Гусь Фриц - страница 27

Шрифт
Интервал


В советском детстве он воспринимал посмертные следы их бытия как тщетные символы давно ушедшего времени. А тут внезапно ощутил, что кладбище живо. Витиеватым шрифтом на немецком, французском, английском, на десятке других языков мертвые говорили, что родились в городке, которого, может быть, уже не существует или он принадлежит другой стране, и дома того нет, разрушен бомбой с «юнкерса» или «летающей крепости», снесен корабельной артиллерией, уничтожен гаубичными снарядами или ракетами «катюш», и церковный архив с актами о рождении сгорел, и последние родственники эмигрировали за океан, погибли в Освенциме, были депортированы в Сибирь, – мертвецы сокрылись тут, на случайно уцелевшем кладбище, как в ковчеге, и теперь свидетельствовали перед лицом Господа и о себе, и о несчастных погибших потомках, разбросанных по свету, лишенных надгробных камней, не присоединившихся к отцам, дедам и прадедам под сенью фамильного склепа.

Сиротство мертвых. Ошеломляющее, вопиющее сиротство мертвых увидел Кирилл, впервые осознав, сколько тут брошенных могил, на скольких памятниках последняя дата смерти начертана еще до революции – и все, обрыв, провал… Он вспомнил ничейный, заросший мхом могильный камень на их участке – чей он, чье имя на нем выбито?

Бабушка Лина шла медленно, опираясь на его руку.

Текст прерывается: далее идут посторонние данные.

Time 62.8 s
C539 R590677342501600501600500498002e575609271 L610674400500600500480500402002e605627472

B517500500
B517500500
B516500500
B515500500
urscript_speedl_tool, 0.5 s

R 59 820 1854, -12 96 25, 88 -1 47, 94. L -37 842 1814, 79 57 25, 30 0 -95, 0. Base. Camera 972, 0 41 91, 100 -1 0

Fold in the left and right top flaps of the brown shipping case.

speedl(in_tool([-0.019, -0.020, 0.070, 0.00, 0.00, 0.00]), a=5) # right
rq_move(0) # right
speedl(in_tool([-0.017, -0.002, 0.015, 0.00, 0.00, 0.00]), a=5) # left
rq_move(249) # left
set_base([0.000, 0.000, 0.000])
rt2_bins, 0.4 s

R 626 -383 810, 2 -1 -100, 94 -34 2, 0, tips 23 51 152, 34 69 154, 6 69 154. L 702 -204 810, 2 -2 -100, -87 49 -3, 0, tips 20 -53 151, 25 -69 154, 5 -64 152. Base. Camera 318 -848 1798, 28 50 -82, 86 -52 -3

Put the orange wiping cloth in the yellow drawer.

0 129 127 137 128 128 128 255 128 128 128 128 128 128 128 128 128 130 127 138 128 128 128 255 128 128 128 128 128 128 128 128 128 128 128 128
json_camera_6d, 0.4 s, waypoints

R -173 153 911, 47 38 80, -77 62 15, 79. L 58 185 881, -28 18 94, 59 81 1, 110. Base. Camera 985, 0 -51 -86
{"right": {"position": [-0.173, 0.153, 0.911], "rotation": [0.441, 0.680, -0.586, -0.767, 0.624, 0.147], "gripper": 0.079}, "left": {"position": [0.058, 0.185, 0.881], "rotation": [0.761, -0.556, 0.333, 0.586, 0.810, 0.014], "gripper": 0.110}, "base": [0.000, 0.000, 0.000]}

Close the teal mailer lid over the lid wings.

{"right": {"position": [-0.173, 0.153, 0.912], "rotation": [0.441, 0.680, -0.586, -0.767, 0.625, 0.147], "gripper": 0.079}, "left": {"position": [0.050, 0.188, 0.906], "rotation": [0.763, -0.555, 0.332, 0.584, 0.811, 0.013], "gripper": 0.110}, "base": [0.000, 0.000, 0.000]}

Он чувствовал грузность ее тела, шелестящие шумы, шорохи ее усталой крови, всхлипы легких. Вот он – груз существования, подумал Кирилл и впервые представил, что бабушка будет здесь, на кладбище, навсегда. Он мгновенно устыдился этой мысли – и догадался по ее взгляду, что она понимает, о чем он подумал, но не оскорблена; с ее конца жизни эта мысль выглядит иначе, чем с его.

У поворота с главной аллеи лежали грудой обломанные ветви клена. Листья, еще вчера свежие, начали подсыхать, превращаться в пергамент, их прожилки – сгибаться и костенеть, как птичьи лапки; листья пахли так остро, что казалось, с запахом отлетает их зеленое, легкое бытие.

На повороте бабушка пропустила Кирилла вперед – дорожка была слишком узка для двоих. Он пошел, припоминая, что прежде она всегда вела его; случайно ли теперь он первый?

Здесь, на дорожке, как в своем подъезде, он уже знал всех соседей. Слева – генерал-лейтенант, заслуженный артиллерист, имевший в советское время негласное право на роскошное, нетиповое надгробие – остроугольную плиту лабрадорита; справа – провизор немецкой аптеки Карл Готлиб Шульц и потомство его, в третьем поколении потерявшее немецкую фамилию; затем инженер-полковник Вотякин; англичанка – домашняя учительница, мэтресса в пансионе? – скончавшаяся в первый год нового XX века, напротив безымянный проржавевший крест, потом семейство Симпельсон, которых Кирилл помнил потому, что их дочка Радочка умерла в сорок первом одиннадцати месяцев от роду; крестьянские лица Семеновых, чьи имена выбиты поверх прежних немецких на старом обелиске; снова британец, «Зачем покинул ты родной Уэльс?» – написано так, словно это строчка из песни – а может, так оно и есть; заросшая сорной травой могила поляка Людвиковского – кто хоронил его в тридцать седьмом? – а дальше приветный куст бузины, родная, ушедшая в землю чугунная оградка с воротцами, с башенками на столбиках, с тяжелым засовом, который нужно смазывать маслом для швейной машинки, – пришли, пришли, пришли.